In this intimate collection, a poet explores myriad grief-related topics, from her childhood memories of systemic racism to her complex relationship with her mother, who grappled with alcoholism.
Imagery related to Dordal’s childhood home (and domiciles in general) is prevalent throughout the 29 poems, making a fitting metaphor to describe the reading experience, which is similar to walking through an old familiar house, turning on the lights in each room, and letting the memories wash over you. A line from Dordal’s “Ars Poetica” embraces the symbolism of home and speaks volumes about her life growing up with a parent who kept secrets: “So many rooms were closed off before we knew they were there." Featuring comparable household imagery, the beginning lines of “My Mother Is a Peaceful Ghost” are both nostalgic and heart-rending, as the poet remembers her mother and her struggles with alcoholism: “In my dreams my mother keeps walking out of the kitchen singing / You are my sunshine, my only sunshine. / She never sings past the first verse. / Last night, I dreamed I was back at the house—every light on when I arrived. My mother, forgetting / she was dead, smiled, said she was fine, everything / was fine.” In “My Mother, Arriving,” Dordal’s effort to come to terms with her loved one’s death—even after her own father had moved on and gotten remarried—is exemplified as she watches an old home movie on a projector of her mother walking toward the family home: “My mother, arriving. My mother, leaving. / My mother, not going away.” In “My Mother Speaks to Me,” the poet inadvertently describes this collection perfectly: “A friend tells me I write / ‘mother poems’ / not poems about love / or death, but I don’t know / the difference.”

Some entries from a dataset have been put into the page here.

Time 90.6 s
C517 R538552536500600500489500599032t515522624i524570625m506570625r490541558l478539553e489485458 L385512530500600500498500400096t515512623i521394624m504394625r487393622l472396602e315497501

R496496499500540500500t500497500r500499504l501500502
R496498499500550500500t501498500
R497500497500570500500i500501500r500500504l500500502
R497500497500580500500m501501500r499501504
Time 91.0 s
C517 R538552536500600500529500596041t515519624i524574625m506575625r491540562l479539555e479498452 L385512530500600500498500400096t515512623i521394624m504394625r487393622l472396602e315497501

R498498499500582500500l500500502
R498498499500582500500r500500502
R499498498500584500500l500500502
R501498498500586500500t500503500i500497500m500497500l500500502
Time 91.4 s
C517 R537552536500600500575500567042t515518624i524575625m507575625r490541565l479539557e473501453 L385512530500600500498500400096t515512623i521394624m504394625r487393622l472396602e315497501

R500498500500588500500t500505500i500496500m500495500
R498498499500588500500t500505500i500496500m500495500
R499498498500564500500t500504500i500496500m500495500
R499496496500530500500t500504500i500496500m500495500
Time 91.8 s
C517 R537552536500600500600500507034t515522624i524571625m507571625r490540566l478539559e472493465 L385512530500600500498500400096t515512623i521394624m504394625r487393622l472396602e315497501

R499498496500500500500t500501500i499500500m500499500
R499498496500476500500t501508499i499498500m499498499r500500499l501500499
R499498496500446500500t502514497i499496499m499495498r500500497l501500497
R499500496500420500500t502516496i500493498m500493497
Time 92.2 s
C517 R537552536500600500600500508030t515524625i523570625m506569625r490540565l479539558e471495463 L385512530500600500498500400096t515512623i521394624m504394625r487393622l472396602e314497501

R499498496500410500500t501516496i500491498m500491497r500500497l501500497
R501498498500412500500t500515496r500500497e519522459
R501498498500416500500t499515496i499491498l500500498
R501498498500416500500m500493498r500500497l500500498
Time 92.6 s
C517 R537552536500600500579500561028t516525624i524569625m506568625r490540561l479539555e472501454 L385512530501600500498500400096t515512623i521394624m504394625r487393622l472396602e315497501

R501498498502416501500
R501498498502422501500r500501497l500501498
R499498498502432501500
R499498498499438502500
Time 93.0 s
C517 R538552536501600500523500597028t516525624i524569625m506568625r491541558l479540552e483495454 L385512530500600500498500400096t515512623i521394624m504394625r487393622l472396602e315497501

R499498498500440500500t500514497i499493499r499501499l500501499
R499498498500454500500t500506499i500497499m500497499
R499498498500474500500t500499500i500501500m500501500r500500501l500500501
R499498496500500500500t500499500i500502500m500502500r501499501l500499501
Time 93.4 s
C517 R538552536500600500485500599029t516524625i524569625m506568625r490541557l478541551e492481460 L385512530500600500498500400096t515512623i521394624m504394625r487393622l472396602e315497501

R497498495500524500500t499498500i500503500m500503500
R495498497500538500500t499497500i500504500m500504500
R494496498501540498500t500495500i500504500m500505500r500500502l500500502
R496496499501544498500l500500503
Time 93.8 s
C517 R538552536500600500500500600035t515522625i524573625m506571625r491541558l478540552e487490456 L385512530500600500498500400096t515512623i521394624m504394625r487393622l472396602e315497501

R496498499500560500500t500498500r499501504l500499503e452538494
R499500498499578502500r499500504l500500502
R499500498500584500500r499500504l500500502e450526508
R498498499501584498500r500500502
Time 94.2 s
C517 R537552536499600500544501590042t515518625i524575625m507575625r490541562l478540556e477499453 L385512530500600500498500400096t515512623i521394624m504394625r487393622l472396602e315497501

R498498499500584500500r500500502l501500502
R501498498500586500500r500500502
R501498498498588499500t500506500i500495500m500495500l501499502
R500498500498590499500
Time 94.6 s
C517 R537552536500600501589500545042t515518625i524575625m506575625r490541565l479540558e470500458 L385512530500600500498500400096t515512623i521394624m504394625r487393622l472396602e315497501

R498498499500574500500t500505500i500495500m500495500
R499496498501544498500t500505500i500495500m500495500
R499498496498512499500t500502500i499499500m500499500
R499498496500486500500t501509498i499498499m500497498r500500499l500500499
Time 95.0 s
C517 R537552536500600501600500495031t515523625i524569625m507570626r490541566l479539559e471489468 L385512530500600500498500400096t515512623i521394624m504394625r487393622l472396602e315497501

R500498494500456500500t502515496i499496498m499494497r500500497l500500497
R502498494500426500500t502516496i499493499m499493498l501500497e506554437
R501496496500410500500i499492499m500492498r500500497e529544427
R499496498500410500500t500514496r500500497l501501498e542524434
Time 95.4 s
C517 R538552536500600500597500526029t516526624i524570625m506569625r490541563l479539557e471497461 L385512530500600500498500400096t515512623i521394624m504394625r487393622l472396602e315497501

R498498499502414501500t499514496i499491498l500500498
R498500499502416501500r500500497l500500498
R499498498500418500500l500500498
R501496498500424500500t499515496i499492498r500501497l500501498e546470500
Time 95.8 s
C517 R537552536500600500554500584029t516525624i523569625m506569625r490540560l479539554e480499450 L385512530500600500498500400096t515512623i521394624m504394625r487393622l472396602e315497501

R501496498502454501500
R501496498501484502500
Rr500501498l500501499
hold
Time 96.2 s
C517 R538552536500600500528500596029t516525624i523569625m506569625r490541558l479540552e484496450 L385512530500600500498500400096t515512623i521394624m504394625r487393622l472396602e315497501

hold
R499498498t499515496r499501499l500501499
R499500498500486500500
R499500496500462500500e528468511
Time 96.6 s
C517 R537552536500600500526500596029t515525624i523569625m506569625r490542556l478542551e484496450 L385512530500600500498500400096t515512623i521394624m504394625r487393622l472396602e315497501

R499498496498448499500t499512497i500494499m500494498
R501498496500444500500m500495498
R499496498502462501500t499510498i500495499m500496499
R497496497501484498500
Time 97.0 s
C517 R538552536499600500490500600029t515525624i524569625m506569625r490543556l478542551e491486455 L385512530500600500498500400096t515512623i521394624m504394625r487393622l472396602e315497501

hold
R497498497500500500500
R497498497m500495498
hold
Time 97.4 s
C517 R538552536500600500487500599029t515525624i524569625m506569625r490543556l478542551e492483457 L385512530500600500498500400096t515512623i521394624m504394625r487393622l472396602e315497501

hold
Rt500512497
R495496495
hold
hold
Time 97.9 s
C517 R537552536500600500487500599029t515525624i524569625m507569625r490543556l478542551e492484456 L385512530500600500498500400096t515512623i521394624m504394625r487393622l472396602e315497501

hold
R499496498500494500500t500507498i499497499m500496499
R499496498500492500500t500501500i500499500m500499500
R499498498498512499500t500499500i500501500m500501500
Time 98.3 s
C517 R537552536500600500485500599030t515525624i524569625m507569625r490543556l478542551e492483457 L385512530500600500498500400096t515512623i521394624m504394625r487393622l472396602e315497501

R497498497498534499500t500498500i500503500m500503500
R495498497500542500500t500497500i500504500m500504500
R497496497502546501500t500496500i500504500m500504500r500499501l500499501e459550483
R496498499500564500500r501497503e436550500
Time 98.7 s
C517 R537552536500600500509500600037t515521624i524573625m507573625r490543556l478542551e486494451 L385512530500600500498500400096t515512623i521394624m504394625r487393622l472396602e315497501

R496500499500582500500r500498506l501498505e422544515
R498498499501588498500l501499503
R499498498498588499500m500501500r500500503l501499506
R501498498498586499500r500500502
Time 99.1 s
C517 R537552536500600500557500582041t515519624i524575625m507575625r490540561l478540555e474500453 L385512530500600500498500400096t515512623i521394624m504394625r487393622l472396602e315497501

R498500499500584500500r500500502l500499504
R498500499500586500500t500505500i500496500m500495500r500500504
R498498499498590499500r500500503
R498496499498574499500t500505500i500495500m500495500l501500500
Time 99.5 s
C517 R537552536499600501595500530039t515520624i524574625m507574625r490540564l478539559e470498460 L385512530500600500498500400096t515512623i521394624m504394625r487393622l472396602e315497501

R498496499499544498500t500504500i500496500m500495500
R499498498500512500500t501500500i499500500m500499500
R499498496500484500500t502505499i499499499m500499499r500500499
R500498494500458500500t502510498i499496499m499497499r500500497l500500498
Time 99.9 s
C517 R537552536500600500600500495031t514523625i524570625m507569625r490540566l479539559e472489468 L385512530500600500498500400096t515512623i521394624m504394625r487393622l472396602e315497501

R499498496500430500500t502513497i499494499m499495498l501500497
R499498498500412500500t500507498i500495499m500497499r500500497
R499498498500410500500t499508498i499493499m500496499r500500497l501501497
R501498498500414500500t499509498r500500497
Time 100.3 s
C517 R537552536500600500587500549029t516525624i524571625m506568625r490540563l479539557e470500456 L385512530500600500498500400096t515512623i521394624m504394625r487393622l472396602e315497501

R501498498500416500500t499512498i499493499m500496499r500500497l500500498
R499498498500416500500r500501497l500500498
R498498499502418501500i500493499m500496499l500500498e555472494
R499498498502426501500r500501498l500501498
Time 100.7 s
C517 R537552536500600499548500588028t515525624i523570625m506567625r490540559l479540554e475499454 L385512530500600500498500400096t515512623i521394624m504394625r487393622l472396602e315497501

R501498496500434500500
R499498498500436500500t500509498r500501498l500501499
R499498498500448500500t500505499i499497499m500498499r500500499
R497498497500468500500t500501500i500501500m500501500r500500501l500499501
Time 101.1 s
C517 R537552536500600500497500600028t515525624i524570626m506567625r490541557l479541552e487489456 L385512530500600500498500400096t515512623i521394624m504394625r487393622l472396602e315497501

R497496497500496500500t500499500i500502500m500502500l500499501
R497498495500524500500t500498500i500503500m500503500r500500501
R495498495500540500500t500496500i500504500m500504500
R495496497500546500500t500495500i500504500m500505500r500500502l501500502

The poems about Dordal’s revelations regarding structural racism are also highlights. In “Primer,” for example, the poet, as a young girl with a “white imagination,” reads Pippi Longstocking stories and doesn’t understand the wrongness of Pippi’s father being “king of the Negroes” or the girl painting her face black. Even more profoundly moving is “Housekeeper,” in which Dordal can’t remember the last name of a housekeeper who not only cleaned the house and cooked for the poet’s clan, but attended family graduations and weddings as well: “I saw her. / I didn’t see her.” Yet arguably the most unforgettable selection is “Welcome,” a powerhouse of a poem that will resonate with the audience long after the reading experience is over. In the piece, Dordal is staying in a hotel room and listening to the welcome channel on the television. During the historic 2017 Women’s March in Washington, D.C. (“This Pussy Fights Back. No Ban, No Wall”), where hundreds of thousands were protesting in the streets, a pretty woman on the hotel’s channel—who reminded the poet of her mother—warned to keep the doors and windows locked and to never invite strangers into the room. The similarity to Dordal’s mother, combined with the political chaos outside the hotel, triggered very specific and disturbing memories: “Be alert, the woman says. As alert / as you are at home. Nice story, she said.”
Indelible poetry that turns on every light in the house—and uncovers enlightenment in corners.